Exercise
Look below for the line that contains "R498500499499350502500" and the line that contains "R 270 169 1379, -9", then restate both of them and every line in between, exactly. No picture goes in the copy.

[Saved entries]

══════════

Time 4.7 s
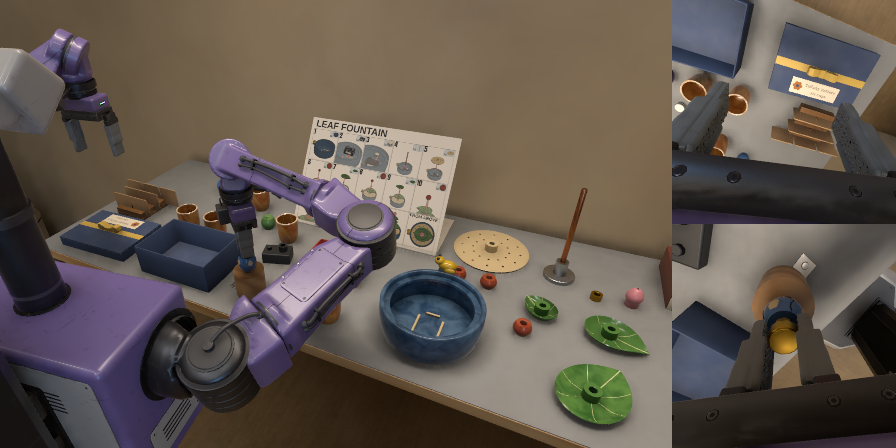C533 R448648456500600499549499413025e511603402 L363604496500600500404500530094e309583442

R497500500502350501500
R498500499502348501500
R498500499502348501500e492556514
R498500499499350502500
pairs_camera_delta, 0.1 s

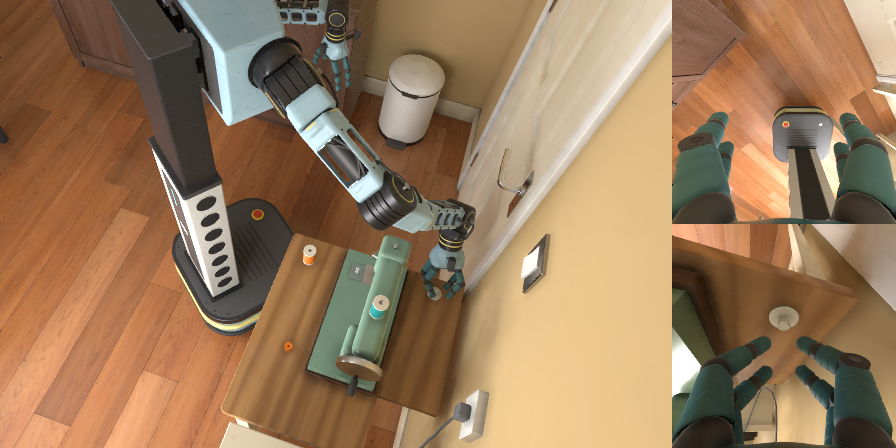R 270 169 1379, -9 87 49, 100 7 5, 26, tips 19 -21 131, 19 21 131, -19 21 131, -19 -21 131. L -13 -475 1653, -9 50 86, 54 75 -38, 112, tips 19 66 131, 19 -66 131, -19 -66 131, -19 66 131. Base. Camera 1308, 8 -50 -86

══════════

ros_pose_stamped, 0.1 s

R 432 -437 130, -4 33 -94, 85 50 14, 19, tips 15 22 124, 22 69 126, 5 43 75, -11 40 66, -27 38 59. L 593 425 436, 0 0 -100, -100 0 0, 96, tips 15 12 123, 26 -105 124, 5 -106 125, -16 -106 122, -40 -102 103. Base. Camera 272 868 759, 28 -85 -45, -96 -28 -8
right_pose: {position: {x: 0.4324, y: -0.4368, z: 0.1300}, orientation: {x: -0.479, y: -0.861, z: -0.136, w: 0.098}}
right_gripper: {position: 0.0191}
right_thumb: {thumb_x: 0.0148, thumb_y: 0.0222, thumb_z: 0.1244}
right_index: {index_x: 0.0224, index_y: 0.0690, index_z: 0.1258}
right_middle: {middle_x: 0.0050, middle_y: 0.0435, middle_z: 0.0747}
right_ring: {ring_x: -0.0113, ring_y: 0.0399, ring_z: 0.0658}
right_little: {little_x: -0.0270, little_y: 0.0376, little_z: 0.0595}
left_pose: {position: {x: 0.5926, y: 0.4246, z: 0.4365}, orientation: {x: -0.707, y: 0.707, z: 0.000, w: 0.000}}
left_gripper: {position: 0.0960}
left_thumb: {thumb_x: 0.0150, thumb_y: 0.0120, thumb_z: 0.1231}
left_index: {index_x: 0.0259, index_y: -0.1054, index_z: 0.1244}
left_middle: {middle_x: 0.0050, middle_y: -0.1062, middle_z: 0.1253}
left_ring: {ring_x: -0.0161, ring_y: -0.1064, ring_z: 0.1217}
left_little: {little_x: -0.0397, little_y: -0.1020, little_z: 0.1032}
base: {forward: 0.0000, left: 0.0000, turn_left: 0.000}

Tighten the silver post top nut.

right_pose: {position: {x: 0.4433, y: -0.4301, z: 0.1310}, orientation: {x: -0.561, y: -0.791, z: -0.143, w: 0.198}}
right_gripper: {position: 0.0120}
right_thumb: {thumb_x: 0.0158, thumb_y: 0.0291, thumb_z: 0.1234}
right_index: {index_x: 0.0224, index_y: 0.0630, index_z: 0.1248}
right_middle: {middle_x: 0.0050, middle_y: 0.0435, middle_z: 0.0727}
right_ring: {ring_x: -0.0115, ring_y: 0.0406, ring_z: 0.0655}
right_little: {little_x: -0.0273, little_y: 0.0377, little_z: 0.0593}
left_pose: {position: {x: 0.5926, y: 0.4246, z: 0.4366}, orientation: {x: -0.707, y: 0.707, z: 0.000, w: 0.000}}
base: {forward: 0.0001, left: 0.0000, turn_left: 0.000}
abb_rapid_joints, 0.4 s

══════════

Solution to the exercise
R498500499499350502500
pairs_camera_delta, 0.1 s

R 270 169 1379, -9 87 49, 100 7 5, 26, tips 19 -21 131, 19 21 131, -19 21 131, -19 -21 131. L -13 -475 1653, -9 50 86, 54 75 -38, 112, tips 19 66 131, 19 -66 131, -19 -66 131, -19 66 131. Base. Camera 1308, 8 -50 -86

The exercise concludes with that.